The winning strategy for NIM is well-known: a position is losing if and only if the bitwise xor of all pile sizes is zero.

If we are in a losing position, there are no winning moves. If we are in a winning position, a winning move puts our opponent into a losing position. Thus, we want to make the bitwise xor of all piles be equal to zero. In other words, we need to choose one pile and make its size equal to the bitwise xor of all other piles.

Hence, in any given winning position there is at most one winning move on each pile. Note the “at most”. This is because sometimes the size we need is bigger than the size we have, which is not a valid move. For example, in the winning position {7, 5, 3, 4} there is no winning move on the pile with 3 stones because we would need to go to {7, 5, 6, 4} and we are not allowed to add stones.

Thus, for any n we see that a winning position with n piles has at most n distinct winning moves. If we can find such positions, we can be sure that they are optimal.

For odd n such positions are easy to find. For example, consider the position { 2^x + 1, 2^x + 2, …, 2^x + n } for some x such that 2^x > n. We can easily verify that there is a winning move on each pile. This is because the bitwise xor of any n-1 piles will not have the 2^x bit set (as n-1 is even), and therefore it will certainly be smaller than the current number of stones on the remaining one pile.

For even n the best we can do are positions with n-1 winning moves, for example { 1, 2^x + 1, 2^x + 2, …, 2^x + n-1 }. Using the same reasoning as above we can show that there is a winning move on each pile other than the “1” pile. All that remains is to show that we cannot do better.

Suppose n is even and we are in a winning position. As the bitwise xor of pile size is non-zero, let x be the largest exponent of two that appears in said bitwise xor. As the total number of piles is even and the number of piles that have the x-th bit set is odd, there has to be a pile P that doesn’t have the x-th bit set. We now claim that there is no winning move on pile P.

Why is that? Because the bitwise xor of all other piles will match P on all bits bigger than x, and it will have the x-th bit set while P doesn’t. Thus, the bitwise xor of piles other than P is greater than P.

## GroupTheNumbers

Here are some observations we can make:

There is an optimal solution with at most one group that has a nonpositive value. (Otherwise we can combine two such groups into one.)

In any optimal solution there is only one group with value > 1. (Same argument.)

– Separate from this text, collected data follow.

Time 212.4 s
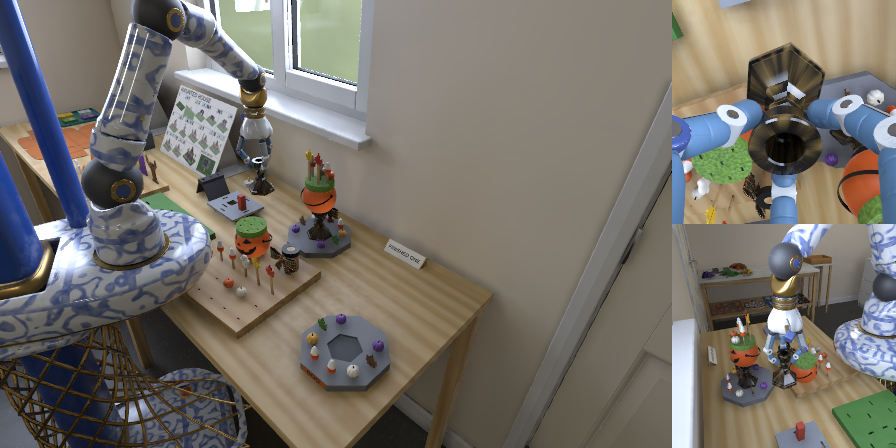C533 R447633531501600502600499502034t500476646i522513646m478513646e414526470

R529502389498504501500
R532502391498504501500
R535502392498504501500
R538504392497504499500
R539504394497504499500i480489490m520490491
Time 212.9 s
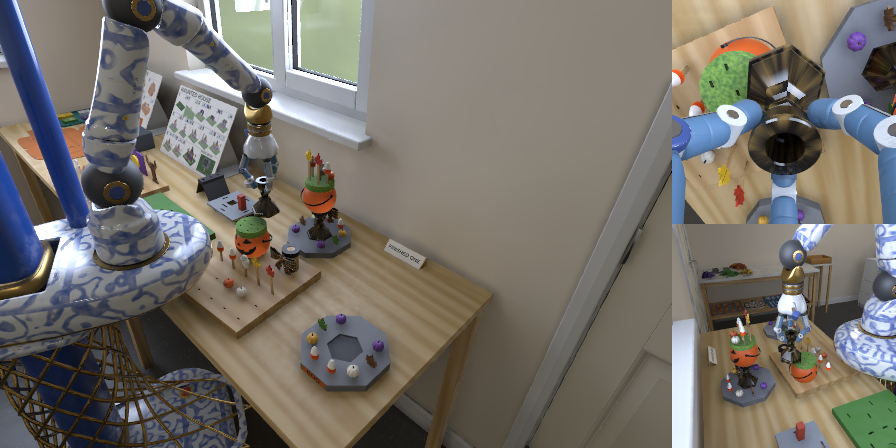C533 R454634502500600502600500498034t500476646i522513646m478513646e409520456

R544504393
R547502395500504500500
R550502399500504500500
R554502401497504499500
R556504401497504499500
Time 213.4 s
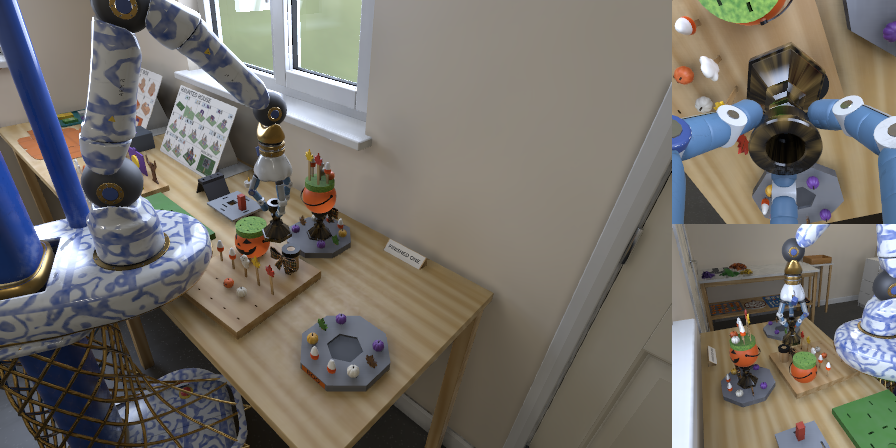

Let’s call x big if abs(x) > 1. In any optimal solution, all big elements are in the same group, except for at most one negative big element. (The only other place they can be is the nonpositive group, if any. It is always better to bring all positive big elements, and any pair of negative big elements from the nonpositive group into the big positive group.)

Each “1” should optimally be a separate group. (If we have it anywhere else it’s better to take it out.)

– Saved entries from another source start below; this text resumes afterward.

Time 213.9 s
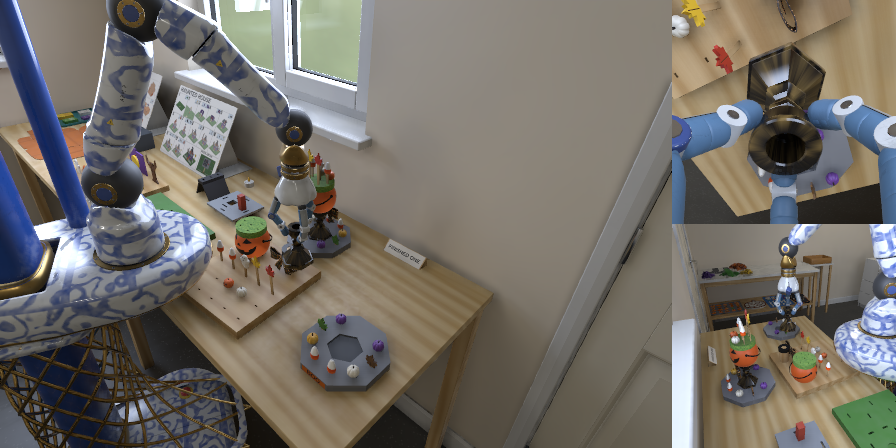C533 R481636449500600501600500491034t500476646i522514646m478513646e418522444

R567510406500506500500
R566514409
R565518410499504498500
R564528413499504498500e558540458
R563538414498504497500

Pairs of “-1”s should never be together in a group with other numbers, each such pair should be a separate group. (Same argument.)

This leaves us with a small finite number of cases, and we can find the optimal solution by examining all of them and picking the best one. (It is possible to make further observations, e.g., which negative number to choose as the one that is not in the “big” group, but it’s not necessary.)

Thus, the outline of my final solution looks as follows:

Write a brute force solution that works for any small constant number of elements. (We will never use it on more than 4 elements. I did it this way because to me it was simpler than the additional casework.)

Merge all 0s into a single 0.

Make each 1 a separate group.

Make each pair of -1s a separate group, as long as you have some -1s left over.

If the product of all big elements is positive, make them into a group.

If you now have no big elements, use brute force.

If the product of all big elements is negative and you have a -1, try making a group of all big elements + the -1, then use brute force.

If the product of all big elements is negative, also try all possibilities of making a group of them that is missing one negative element, and then use brute force.

## Make737Hard

We already made a useful observation in the linear solution for Make737Easy: given any string of 7s and 3s, the number of 737-triples can be counted as sum( (7s to my left) times (7s to my right) for each 3 in the string ).

We can now imagine building the desired string in two steps: first we choose the number of 7s in the string, then we choose where to insert the 3s. Once we chose the number of 7s, each gap between them comes with some specific number of 737-triples each 3 inserted into that gap will produce. For example, each 3 inserted at the marked location in 777|77 will produce 3*2 = 6 triples.

This can now be treated as a knapsack problem: we need to choose the right number of “items” so that their sum becomes exactly the given X.

My alternate solution for this problem feels a little like cheating. The number of strings in {3,7}^373 is huge, the number of triples in each of them is always small, and the “item sizes” in the knapsack are reasonably distributed. Thus the set of correct answers should always be large and fairly dense. Hence, all I did was a clever random walk that oscillates around the desired number of triples until it hits exactly.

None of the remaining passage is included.